Now that’s The Up Side of Down!
...His replacement is likely to be less reasonable, less broadly liked, and less interested in policy than the sound of their own voice. They’re likely to be someone who is desperately interested in the prestige of the office, rather than someone willing to sacrifice from their own interests to party and country.
Wow, maybe that new, lesser GOP Speaker will help push through an even bigger deficit, with even more tax cuts for the rich and shit for the poor, than Ryan did while pretending to be a deficit hawk! And when he retires Megan McArdle will come tell us that we should be nice to that guy because the GOP Speaker after him might be even worse! (Assuming, perhaps unfairly, that we ever have another GOP Speaker.)

Reaching to top of the heap seems to have inspired her. Can’t wait to see what she does next! In fact I’m kind of sorry we all Twitter-mobbed Williamson off The Atlantic — maybe by now he’d be calling to make contraception a capital crime.

UPDATE. Comments -- always worth your time -- include this insight from our old Spy/SOROB buddy Ellis Weiner:
Don't shoot me--I'm just the messenger--but I can see McMegan bidding fair to become the Peggy Noonan of the still-slightly-new century: The fake concessions to common sense. The finger-wagging lectures on responsibility and maturity. The outright lying on behalf of obvious frauds, thieves, and hypocrites. The tremulous citation of the mood of the nation. The pseudo-wise discourses on human nature and psychology that, once you actually read them, turn out to have exactly nothing to do with real people slugging it out in a world in which the rich would, if they could, bring back feudalism and ask the lower classes to thank them for it.
Well, look. Becoming the Tokyo Rose of American class warfare is a delicate and important task.

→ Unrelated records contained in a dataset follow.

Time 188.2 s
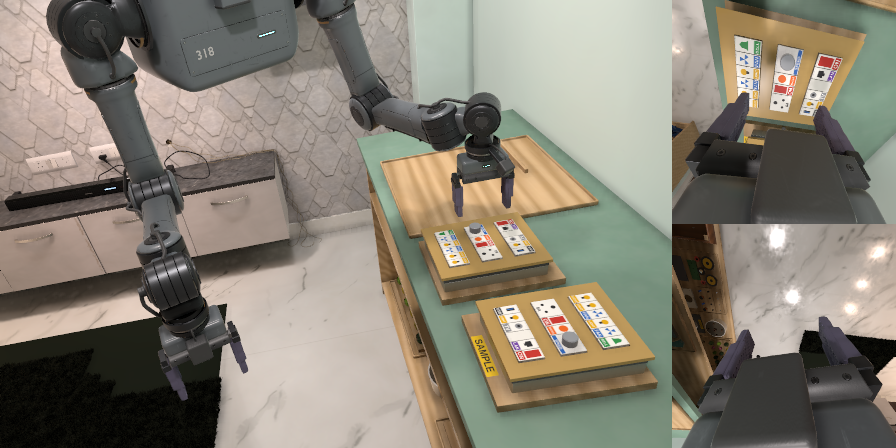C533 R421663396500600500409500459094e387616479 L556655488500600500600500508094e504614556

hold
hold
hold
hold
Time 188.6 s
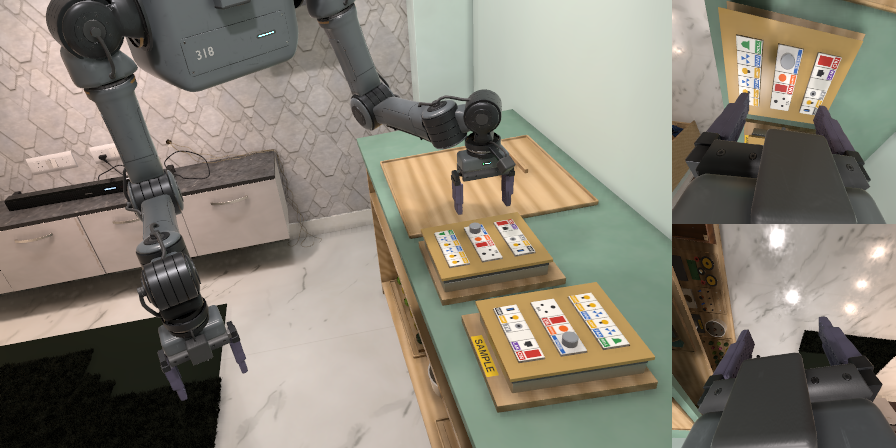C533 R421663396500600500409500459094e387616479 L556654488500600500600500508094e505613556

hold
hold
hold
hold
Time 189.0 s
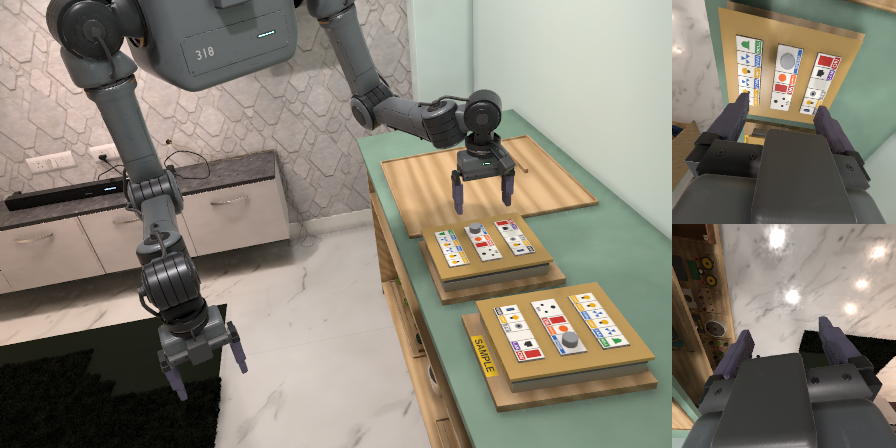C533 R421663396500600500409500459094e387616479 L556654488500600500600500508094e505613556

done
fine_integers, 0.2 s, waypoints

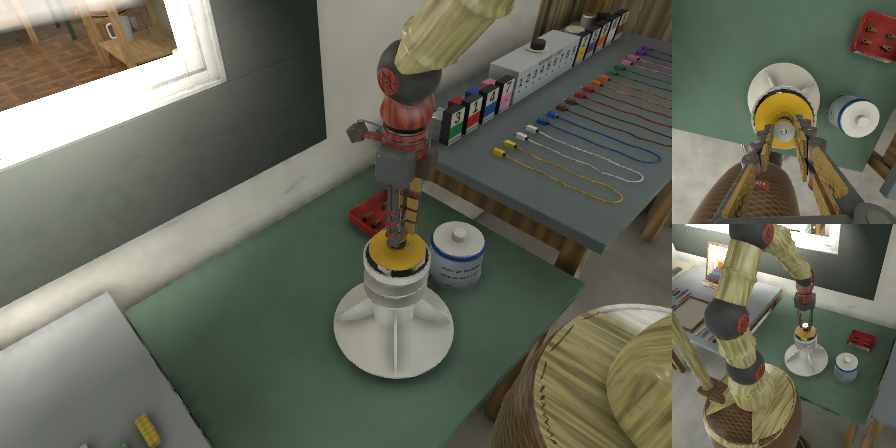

I take his point; McArdle's got Noonan's natural talent for passive-aggressive twaddle, and Lord knows they both have similarly bizarre notions of financial struggle.  But McArdle's going to have to pay some heavy dues before she ascends to the Tanqueray Throne: She'll have do time in the chrism-and-gin-scented sepulchre of the Crazy Jesus Lady, prostate before the Reagan effigy until, suffused with the Holy Spirit, she can summon the magic dolphins. That Pulitzer's not a walk in the park!